Das Gespräch mit Rako hat mich einerseits aufgewühlt, andererseits aber auch beruhigt, weil es mich endlich ans Ende eines Gedankengangs geführt hat, der mich seit langer Zeit beschäftigt: der Notwendigkeit von Buße.
Jetzt bin ich mir sicher, dass wahre Vergebung ohne sie nicht möglich ist. Ja, Eltern mögen ihren Kindern letztlich alles verzeihen, aber das ist keine wahre Vergebung. Es ist vielmehr ein als Verzeihung getarntes Ignorieren oder Vergessen, eine Illusion, die nur durch die Liebe aufrechterhalten werden kann.
Doch die Götter geben sich derartigen Täuschungen nicht hin, davon bin ich überzeugt. Sie verstehen allein schon durch die Erfahrung ihrer langen Existenz viel mehr von der Welt als wir Sterblichen. Wer von ihnen wahre Vergebung seiner Sünden, seines Versagens und seiner Fehler erhofft, muss die Strafe dafür annehmen und somit Buße ableisten.
Die Strafe wird jedoch nicht immer von einem der Götter oder auch nur einem weltlichen Richter festgelegt. Oft ist es auch der Geschädigte, bei dem man Buße tun kann, so wie ich Meisterin Ruttel bereitwillig meine Arbeitskraft überließ.
Letztendlich müsste das bedeuten, dass man, wenn man ehrlich ist und mit sich selbst hart genug ins Gericht geht, die Strafe auch selbst festlegen kann.
Wenn das stimmt, wenn ich diesen Gedankengang als wahr akzeptiere, muss ich zugeben, dass Tjeika doch Recht hat. Dann bestrafe ich mich durch die Schläge, die ich einstecke, selbst, während meine eigenen Hiebe mir helfen, die Emotionen, die mein Innerstes aufwühlen, herauszulassen und wieder zu innerer Ruhe zu finden.
Tjeika ... Ich habe ihr Unrecht getan, als ich meinen Gefühlen freien Lauf ließ und sie angeschrien, sie durch mein heftiges Aufspringen erschreckt und dann einfach ohne Entschuldigung zurückgelassen habe.
Wie konnte ich mich nur so gehenlassen? Meine Selbstbeherrschung hat völlig versagt. Ich habe versagt. Eindeutig ein Punkt für die Liste meiner Verfehlungen.
Ist dieser Fehler sogar größer als die übrigen? Immerhin ist Tjeika Geweihte.

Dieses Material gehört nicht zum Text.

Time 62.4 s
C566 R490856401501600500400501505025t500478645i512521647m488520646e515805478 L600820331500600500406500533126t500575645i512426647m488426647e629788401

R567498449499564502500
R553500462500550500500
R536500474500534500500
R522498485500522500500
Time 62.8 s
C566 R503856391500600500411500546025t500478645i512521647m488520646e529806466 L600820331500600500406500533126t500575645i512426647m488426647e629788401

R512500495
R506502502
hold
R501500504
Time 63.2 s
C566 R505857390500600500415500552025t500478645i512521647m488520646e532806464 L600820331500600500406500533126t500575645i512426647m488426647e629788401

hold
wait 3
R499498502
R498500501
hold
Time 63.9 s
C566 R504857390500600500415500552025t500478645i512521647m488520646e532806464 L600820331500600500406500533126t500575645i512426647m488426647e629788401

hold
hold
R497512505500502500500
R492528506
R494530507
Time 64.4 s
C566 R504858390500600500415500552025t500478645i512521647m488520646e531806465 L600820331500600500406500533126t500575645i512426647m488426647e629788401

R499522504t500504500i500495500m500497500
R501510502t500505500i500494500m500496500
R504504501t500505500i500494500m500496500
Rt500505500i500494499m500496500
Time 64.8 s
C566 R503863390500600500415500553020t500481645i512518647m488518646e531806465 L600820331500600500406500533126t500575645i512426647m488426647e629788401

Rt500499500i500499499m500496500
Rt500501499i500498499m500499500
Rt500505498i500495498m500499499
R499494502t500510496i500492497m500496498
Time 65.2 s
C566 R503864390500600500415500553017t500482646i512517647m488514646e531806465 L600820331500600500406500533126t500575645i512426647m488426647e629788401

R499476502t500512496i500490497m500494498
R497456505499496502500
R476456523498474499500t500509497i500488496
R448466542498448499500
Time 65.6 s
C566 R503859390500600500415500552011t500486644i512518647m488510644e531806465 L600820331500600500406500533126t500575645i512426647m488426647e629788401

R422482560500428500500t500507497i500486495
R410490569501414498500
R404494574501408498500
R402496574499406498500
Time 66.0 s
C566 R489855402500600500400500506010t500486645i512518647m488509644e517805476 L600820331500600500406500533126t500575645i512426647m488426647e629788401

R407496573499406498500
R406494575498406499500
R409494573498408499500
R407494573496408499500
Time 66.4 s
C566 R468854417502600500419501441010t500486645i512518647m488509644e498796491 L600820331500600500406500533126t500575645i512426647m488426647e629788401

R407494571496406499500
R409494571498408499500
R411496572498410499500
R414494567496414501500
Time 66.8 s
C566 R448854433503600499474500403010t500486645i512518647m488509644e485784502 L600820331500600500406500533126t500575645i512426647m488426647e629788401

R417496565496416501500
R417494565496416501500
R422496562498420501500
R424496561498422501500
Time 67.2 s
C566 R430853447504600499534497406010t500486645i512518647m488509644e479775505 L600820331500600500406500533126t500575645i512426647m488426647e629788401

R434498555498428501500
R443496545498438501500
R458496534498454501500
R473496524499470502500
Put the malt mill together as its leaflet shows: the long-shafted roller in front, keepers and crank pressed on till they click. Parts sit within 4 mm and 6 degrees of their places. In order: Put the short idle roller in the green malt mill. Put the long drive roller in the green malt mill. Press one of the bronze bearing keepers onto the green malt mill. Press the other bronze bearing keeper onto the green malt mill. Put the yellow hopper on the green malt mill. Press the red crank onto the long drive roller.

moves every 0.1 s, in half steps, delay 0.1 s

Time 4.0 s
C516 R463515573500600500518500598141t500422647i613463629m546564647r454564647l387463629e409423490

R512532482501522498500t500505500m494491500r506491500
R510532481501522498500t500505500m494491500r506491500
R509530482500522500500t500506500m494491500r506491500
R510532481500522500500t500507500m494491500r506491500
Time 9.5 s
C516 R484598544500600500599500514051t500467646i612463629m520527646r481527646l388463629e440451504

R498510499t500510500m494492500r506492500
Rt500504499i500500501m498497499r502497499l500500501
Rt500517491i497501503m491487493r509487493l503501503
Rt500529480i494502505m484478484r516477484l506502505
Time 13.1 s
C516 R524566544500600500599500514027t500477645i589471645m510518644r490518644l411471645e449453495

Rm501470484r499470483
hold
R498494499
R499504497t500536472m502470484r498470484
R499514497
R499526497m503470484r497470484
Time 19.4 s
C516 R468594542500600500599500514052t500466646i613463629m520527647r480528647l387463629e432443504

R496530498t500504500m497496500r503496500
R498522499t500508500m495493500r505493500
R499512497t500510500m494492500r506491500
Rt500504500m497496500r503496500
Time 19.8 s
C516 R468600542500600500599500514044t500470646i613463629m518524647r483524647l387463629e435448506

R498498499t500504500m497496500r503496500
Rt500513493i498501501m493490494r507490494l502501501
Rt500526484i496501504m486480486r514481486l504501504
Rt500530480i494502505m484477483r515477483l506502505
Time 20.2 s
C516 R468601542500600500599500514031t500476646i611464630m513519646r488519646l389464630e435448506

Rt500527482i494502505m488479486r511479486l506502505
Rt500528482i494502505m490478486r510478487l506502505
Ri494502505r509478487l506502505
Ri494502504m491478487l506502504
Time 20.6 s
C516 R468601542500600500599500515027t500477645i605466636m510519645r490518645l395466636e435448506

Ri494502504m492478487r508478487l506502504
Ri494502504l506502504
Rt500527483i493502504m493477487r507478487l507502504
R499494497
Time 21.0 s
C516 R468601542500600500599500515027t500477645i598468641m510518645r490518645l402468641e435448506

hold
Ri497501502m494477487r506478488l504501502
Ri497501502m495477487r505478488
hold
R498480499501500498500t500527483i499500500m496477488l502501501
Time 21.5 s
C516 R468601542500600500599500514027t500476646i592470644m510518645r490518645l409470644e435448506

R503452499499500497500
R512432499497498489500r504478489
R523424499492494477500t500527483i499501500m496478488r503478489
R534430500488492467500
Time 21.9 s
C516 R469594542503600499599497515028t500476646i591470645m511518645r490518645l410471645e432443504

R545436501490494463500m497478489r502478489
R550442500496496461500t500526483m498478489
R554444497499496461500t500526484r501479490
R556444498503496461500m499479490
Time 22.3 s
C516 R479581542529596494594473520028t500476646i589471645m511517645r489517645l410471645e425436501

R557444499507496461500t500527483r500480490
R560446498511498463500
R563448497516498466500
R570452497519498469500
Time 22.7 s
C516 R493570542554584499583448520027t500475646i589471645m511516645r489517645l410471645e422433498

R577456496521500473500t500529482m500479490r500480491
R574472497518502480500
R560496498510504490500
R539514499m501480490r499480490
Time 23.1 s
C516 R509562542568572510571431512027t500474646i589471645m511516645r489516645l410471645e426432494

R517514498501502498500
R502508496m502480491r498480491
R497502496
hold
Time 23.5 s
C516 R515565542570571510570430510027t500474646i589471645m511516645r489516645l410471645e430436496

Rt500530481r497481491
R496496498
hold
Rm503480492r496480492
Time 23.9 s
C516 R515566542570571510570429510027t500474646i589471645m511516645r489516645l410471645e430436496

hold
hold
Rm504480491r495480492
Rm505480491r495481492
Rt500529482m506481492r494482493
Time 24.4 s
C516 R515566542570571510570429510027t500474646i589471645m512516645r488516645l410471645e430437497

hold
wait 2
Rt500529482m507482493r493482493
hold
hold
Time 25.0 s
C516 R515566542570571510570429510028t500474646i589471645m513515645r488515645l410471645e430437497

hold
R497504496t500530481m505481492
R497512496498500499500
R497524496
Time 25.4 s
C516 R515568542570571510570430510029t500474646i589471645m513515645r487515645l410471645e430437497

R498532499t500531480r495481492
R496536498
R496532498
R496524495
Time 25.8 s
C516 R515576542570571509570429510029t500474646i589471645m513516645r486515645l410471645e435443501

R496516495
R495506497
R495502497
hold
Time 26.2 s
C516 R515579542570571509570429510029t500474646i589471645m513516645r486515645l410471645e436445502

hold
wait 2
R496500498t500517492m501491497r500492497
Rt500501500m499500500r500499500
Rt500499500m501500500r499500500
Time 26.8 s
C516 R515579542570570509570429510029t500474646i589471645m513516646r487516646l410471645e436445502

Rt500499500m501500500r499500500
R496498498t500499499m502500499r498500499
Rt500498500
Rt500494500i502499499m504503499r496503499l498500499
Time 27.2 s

Werden die Zwölfe mich für mein Verhalten Tjeika gegenüber strafen? Travia selbst vielleicht? Oder überlässt sie es Phex, seinen Diener zu erziehen?
Was auch immer der Fuchs mir auferlegt, wenn ich die Strafe bereitwillig annehme, beweise ich nicht nur, dass ich wahrhaftig bereue und Besserung gelobe, sondern auch, dass ich mich den Konsequenzen meiner Taten aufrecht stelle!
Und doch fürchte ich die Strafe der Götter ...
Ob der Listige mir gestattet, mich selbst zu strafen? Wird er eine selbst auferlegte Buße akzeptieren und mir vergeben?
Schläge sind eine effiziente Form der Bestrafung, dessen bin ich mir sicher. Der Arbeitsdienst im Gasthaus ‚Zum fröhlichen Zecher‘ war nicht schlecht und half mir ganz nebenbei auch bei meinem Auftrag, doch ich weiß nicht, ob ich genug getan habe, um Vergebung für mein dortiges Fehlverhalten zu verdienen.
Bei Schlägen ist es viel einfacher, das weiß ich aus meiner Jugend. Je intensiver die Schmerzen, desto gründlicher die Buße. Je größer mein Fehler war, desto stärker waren die Schläge, die ich dafür einstecken musste – und danach wurde nie wieder darüber gesprochen. Damit war es dann wohl vergeben.
Wenn ich mich also selbst hart genug für meine Fehler bestrafe, muss Phex es nicht tun. Sicherlich ist es besser, die Buße selbst festzulegen, als sich dem Zorn eines Gottes auszuliefern.
Aber wie mache ich das am besten? Ich kann mich ja schlecht selbst schlagen. Und wie könnte ich mich bestrafen, ohne andere mit hineinzuziehen? Zurückzuschlagen ist eine Sache, aber eine Schlägerei anzufangen, um Prügel zu beziehen, ist so offensichtlich grundfalsch, dass ich den Gedanken sofort verwerfe.